Async subscribers: AsyncEventBus uses asyncio.gather() to call async subscribers concurrently. Mix-and-match is not supported — use EventBus for sync, AsyncEventBus for async contexts.

Wildcard topics: bus.subscribe("agent.*") matches any topic starting with agent.. Implemented with prefix matching.

When to Use It

Use it when you have more than one observability concern and you do not want to add each one to the core loop directly. The bus keeps the core loop clean. Subscribers handle the side effects.

Use it for cross-cutting concerns: logging, cost alerting, metrics collection, real-time dashboards. These all want to know about agent events but have no business being in the agent loop itself.

Use it for extensible agent frameworks. If you are building a framework that others extend, a bus lets third-party code subscribe to agent events without modifying the framework core.

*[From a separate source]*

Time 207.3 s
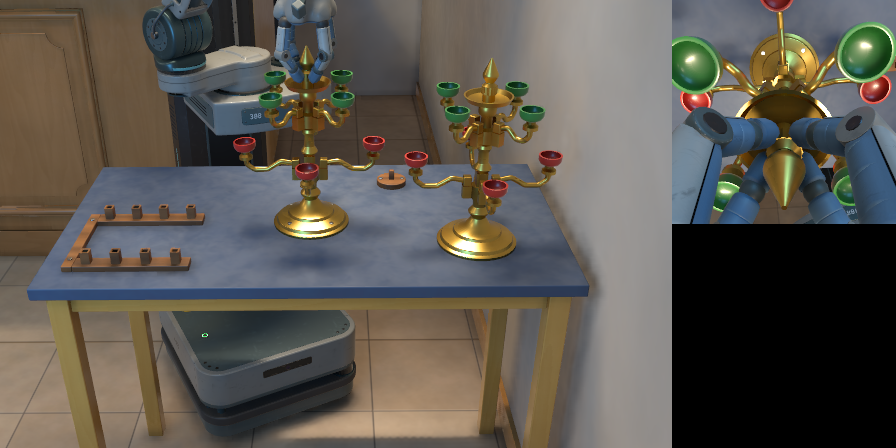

Skip it for simple agents. If you have one logging subscriber and nothing else, the bus adds indirection without benefit. A direct function call is simpler.

Install

pip install git+https://github.com/MukundaKatta/agent-event-bus

from agent_event_bus import EventBus
from agentsnap import AgentSnap
from agent_decision_log import DecisionLog

bus = EventBus()
snap = AgentSnap()
decisions = DecisionLog(path="./logs/decisions.jsonl")

# Wire up observability subscribers once at startup
@bus.subscribe("agent.llm_call")
def track_usage(event: dict) -> None:
    snap.record(
        run_id=event["run_id"],
        model=event["model"],
        input_tokens=event["input_tokens"],
        output_tokens=event["output_tokens"],
    )

@bus.subscribe("agent.decision")
def record_decision(event: dict) -> None:
    decisions.record(
        run_id=event["run_id"],
        decision=event["decision"],
        why=event["why"],
    )

@bus.subscribe("agent.*")  # catch all
def count_events(event: dict) -> None:
    metrics.increment(f"agent.events.{event['topic']}")

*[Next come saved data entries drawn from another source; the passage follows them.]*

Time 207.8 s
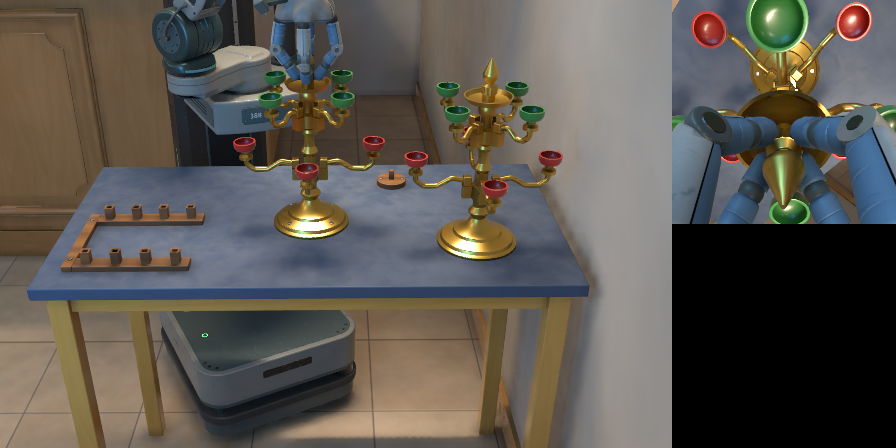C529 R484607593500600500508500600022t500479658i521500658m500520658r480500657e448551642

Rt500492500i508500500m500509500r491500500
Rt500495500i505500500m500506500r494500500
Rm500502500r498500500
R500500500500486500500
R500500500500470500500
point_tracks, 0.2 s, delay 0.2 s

# Agent loop just publishes
def run_agent(task: str) -> str:
    run_id = str(RunId.generate())

    while True:
        response = call_llm(messages)
        bus.publish("agent.llm_call", {
            "run_id": run_id,
            "model": "claude-sonnet-4-6",
            "input_tokens": response.usage.input_tokens,
            "output_tokens": response.usage.output_tokens,
        })

        if response.stop_reason == "end_turn":
            return extract_text(response)

Sibling Libraries

Library	What it solves
`agentsnap`	Usage tracking subscriber for cost events
`agent-decision-log`	Decision recording subscriber
`agent-run-id`	Run IDs to include in event payloads
`agent-step-log`	Durable step logging (complements transient bus)
`agenttap`	Wire-level capture (use alongside bus for full picture)

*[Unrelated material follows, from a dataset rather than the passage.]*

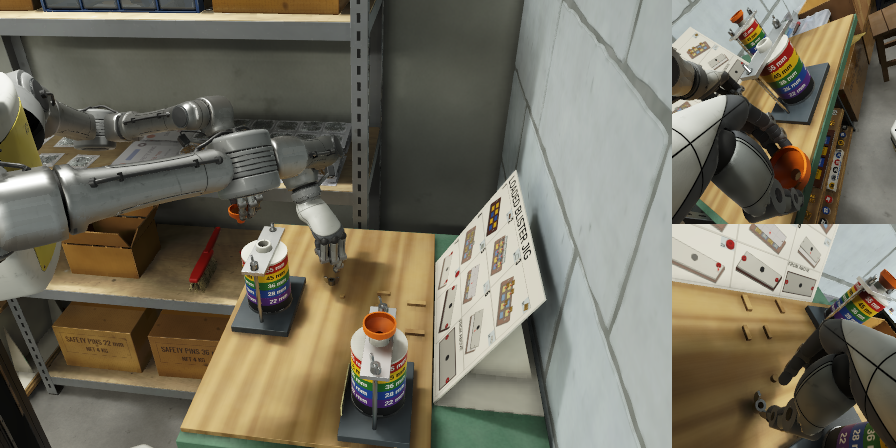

The observability architecture: agent-event-bus for in-process event routing, agenttap for wire-level capture, agent-step-log for durable step records, agent-run-id for correlation.

What's Next

Event replay for testing: bus.capture() context manager that records all published events during a block. Load the recording and replay it to test subscribers. This would make subscriber unit tests much cleaner.

Priority subscribers: call higher-priority subscribers before lower-priority ones. Useful for subscribers that must run before others (auth/security checks before logging).

Dead letter queue: events that could not be delivered because all subscribers raised go to a dead letter queue for inspection. Currently errors are just logged and dropped.

Built as part of the agent-stack family: composable Python primitives for production LLM agents.